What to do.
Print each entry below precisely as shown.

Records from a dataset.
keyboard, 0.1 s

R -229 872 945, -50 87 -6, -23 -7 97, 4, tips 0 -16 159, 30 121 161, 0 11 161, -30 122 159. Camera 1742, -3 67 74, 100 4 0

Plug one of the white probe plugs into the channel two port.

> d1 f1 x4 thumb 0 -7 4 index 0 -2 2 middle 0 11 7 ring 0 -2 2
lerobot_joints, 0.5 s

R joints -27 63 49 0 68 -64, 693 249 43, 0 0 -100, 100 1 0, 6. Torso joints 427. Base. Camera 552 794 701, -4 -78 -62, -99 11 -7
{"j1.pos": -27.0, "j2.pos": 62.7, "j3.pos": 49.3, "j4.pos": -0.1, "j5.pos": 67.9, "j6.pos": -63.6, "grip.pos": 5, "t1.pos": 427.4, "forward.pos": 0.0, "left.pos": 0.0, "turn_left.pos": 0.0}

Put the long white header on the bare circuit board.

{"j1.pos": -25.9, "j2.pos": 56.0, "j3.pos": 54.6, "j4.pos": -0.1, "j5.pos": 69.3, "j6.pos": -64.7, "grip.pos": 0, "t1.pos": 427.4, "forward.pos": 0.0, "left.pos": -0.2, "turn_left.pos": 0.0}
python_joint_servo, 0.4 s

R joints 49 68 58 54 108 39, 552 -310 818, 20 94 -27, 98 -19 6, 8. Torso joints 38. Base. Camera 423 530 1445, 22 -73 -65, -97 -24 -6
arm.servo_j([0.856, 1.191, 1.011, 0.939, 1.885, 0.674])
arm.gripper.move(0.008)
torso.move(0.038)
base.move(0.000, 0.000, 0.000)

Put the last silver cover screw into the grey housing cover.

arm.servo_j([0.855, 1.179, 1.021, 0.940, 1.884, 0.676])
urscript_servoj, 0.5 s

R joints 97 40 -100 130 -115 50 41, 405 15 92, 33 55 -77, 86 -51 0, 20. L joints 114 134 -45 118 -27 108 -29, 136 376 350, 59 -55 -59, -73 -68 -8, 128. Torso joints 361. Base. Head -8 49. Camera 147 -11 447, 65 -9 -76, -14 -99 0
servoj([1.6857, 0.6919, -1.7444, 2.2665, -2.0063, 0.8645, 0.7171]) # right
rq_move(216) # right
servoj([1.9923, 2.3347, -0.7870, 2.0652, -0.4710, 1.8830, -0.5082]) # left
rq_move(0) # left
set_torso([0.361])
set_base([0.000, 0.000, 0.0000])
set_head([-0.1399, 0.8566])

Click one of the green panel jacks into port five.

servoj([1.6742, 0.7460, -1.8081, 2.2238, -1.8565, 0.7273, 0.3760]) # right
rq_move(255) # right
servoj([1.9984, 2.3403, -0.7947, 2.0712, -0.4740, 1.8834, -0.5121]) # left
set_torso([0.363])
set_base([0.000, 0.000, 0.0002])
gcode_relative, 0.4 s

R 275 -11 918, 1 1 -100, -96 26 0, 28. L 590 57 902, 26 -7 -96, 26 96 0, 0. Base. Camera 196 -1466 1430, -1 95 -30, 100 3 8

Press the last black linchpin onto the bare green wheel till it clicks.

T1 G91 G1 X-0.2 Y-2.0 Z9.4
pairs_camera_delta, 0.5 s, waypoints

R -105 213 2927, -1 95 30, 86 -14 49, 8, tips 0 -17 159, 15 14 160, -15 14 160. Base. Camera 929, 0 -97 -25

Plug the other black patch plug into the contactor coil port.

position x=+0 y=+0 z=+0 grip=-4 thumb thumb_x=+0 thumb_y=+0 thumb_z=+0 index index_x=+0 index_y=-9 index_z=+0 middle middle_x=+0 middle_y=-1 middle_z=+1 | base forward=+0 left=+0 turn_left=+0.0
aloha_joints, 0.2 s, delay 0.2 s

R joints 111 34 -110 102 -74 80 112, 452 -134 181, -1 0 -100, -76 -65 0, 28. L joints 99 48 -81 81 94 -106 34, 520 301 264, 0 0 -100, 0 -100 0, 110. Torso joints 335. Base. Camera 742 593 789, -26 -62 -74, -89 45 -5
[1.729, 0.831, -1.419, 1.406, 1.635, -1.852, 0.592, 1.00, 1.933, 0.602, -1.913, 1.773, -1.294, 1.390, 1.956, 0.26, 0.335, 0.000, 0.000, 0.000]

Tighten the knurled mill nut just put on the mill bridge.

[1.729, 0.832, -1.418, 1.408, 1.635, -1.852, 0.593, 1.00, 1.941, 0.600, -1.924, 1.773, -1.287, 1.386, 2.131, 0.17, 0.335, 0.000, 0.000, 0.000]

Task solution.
keyboard, 0.1 s

R -229 872 945, -50 87 -6, -23 -7 97, 4, tips 0 -16 159, 30 121 161, 0 11 161, -30 122 159. Camera 1742, -3 67 74, 100 4 0

Plug one of the white probe plugs into the channel two port.

> d1 f1 x4 thumb 0 -7 4 index 0 -2 2 middle 0 11 7 ring 0 -2 2
lerobot_joints, 0.5 s

R joints -27 63 49 0 68 -64, 693 249 43, 0 0 -100, 100 1 0, 6. Torso joints 427. Base. Camera 552 794 701, -4 -78 -62, -99 11 -7
{"j1.pos": -27.0, "j2.pos": 62.7, "j3.pos": 49.3, "j4.pos": -0.1, "j5.pos": 67.9, "j6.pos": -63.6, "grip.pos": 5, "t1.pos": 427.4, "forward.pos": 0.0, "left.pos": 0.0, "turn_left.pos": 0.0}

Put the long white header on the bare circuit board.

{"j1.pos": -25.9, "j2.pos": 56.0, "j3.pos": 54.6, "j4.pos": -0.1, "j5.pos": 69.3, "j6.pos": -64.7, "grip.pos": 0, "t1.pos": 427.4, "forward.pos": 0.0, "left.pos": -0.2, "turn_left.pos": 0.0}
python_joint_servo, 0.4 s

R joints 49 68 58 54 108 39, 552 -310 818, 20 94 -27, 98 -19 6, 8. Torso joints 38. Base. Camera 423 530 1445, 22 -73 -65, -97 -24 -6
arm.servo_j([0.856, 1.191, 1.011, 0.939, 1.885, 0.674])
arm.gripper.move(0.008)
torso.move(0.038)
base.move(0.000, 0.000, 0.000)

Put the last silver cover screw into the grey housing cover.

arm.servo_j([0.855, 1.179, 1.021, 0.940, 1.884, 0.676])
urscript_servoj, 0.5 s

R joints 97 40 -100 130 -115 50 41, 405 15 92, 33 55 -77, 86 -51 0, 20. L joints 114 134 -45 118 -27 108 -29, 136 376 350, 59 -55 -59, -73 -68 -8, 128. Torso joints 361. Base. Head -8 49. Camera 147 -11 447, 65 -9 -76, -14 -99 0
servoj([1.6857, 0.6919, -1.7444, 2.2665, -2.0063, 0.8645, 0.7171]) # right
rq_move(216) # right
servoj([1.9923, 2.3347, -0.7870, 2.0652, -0.4710, 1.8830, -0.5082]) # left
rq_move(0) # left
set_torso([0.361])
set_base([0.000, 0.000, 0.0000])
set_head([-0.1399, 0.8566])

Click one of the green panel jacks into port five.

servoj([1.6742, 0.7460, -1.8081, 2.2238, -1.8565, 0.7273, 0.3760]) # right
rq_move(255) # right
servoj([1.9984, 2.3403, -0.7947, 2.0712, -0.4740, 1.8834, -0.5121]) # left
set_torso([0.363])
set_base([0.000, 0.000, 0.0002])
gcode_relative, 0.4 s

R 275 -11 918, 1 1 -100, -96 26 0, 28. L 590 57 902, 26 -7 -96, 26 96 0, 0. Base. Camera 196 -1466 1430, -1 95 -30, 100 3 8

Press the last black linchpin onto the bare green wheel till it clicks.

T1 G91 G1 X-0.2 Y-2.0 Z9.4
pairs_camera_delta, 0.5 s, waypoints

R -105 213 2927, -1 95 30, 86 -14 49, 8, tips 0 -17 159, 15 14 160, -15 14 160. Base. Camera 929, 0 -97 -25

Plug the other black patch plug into the contactor coil port.

position x=+0 y=+0 z=+0 grip=-4 thumb thumb_x=+0 thumb_y=+0 thumb_z=+0 index index_x=+0 index_y=-9 index_z=+0 middle middle_x=+0 middle_y=-1 middle_z=+1 | base forward=+0 left=+0 turn_left=+0.0
aloha_joints, 0.2 s, delay 0.2 s

R joints 111 34 -110 102 -74 80 112, 452 -134 181, -1 0 -100, -76 -65 0, 28. L joints 99 48 -81 81 94 -106 34, 520 301 264, 0 0 -100, 0 -100 0, 110. Torso joints 335. Base. Camera 742 593 789, -26 -62 -74, -89 45 -5
[1.729, 0.831, -1.419, 1.406, 1.635, -1.852, 0.592, 1.00, 1.933, 0.602, -1.913, 1.773, -1.294, 1.390, 1.956, 0.26, 0.335, 0.000, 0.000, 0.000]

Tighten the knurled mill nut just put on the mill bridge.

[1.729, 0.832, -1.418, 1.408, 1.635, -1.852, 0.593, 1.00, 1.941, 0.600, -1.924, 1.773, -1.287, 1.386, 2.131, 0.17, 0.335, 0.000, 0.000, 0.000]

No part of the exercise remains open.